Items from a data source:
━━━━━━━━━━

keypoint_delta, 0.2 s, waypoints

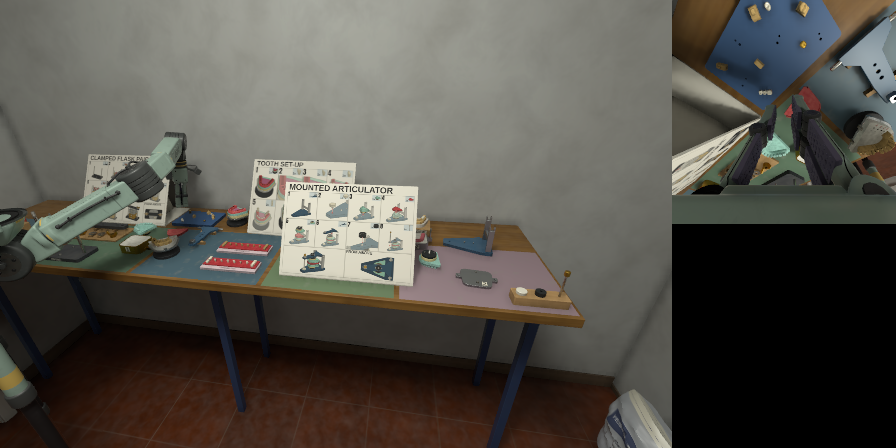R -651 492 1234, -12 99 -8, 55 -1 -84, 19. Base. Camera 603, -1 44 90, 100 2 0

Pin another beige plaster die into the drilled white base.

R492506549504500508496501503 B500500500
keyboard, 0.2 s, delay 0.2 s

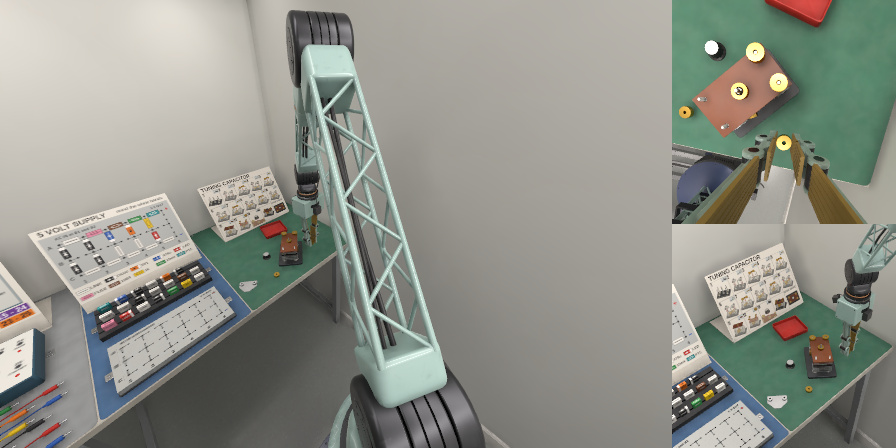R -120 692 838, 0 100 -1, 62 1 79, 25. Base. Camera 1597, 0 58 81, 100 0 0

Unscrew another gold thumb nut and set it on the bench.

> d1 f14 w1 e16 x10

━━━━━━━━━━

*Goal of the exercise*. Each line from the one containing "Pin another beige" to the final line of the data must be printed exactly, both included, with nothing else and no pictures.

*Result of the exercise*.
Pin another beige plaster die into the drilled white base.

R492506549504500508496501503 B500500500
keyboard, 0.2 s, delay 0.2 s

R -120 692 838, 0 100 -1, 62 1 79, 25. Base. Camera 1597, 0 58 81, 100 0 0

Unscrew another gold thumb nut and set it on the bench.

> d1 f14 w1 e16 x10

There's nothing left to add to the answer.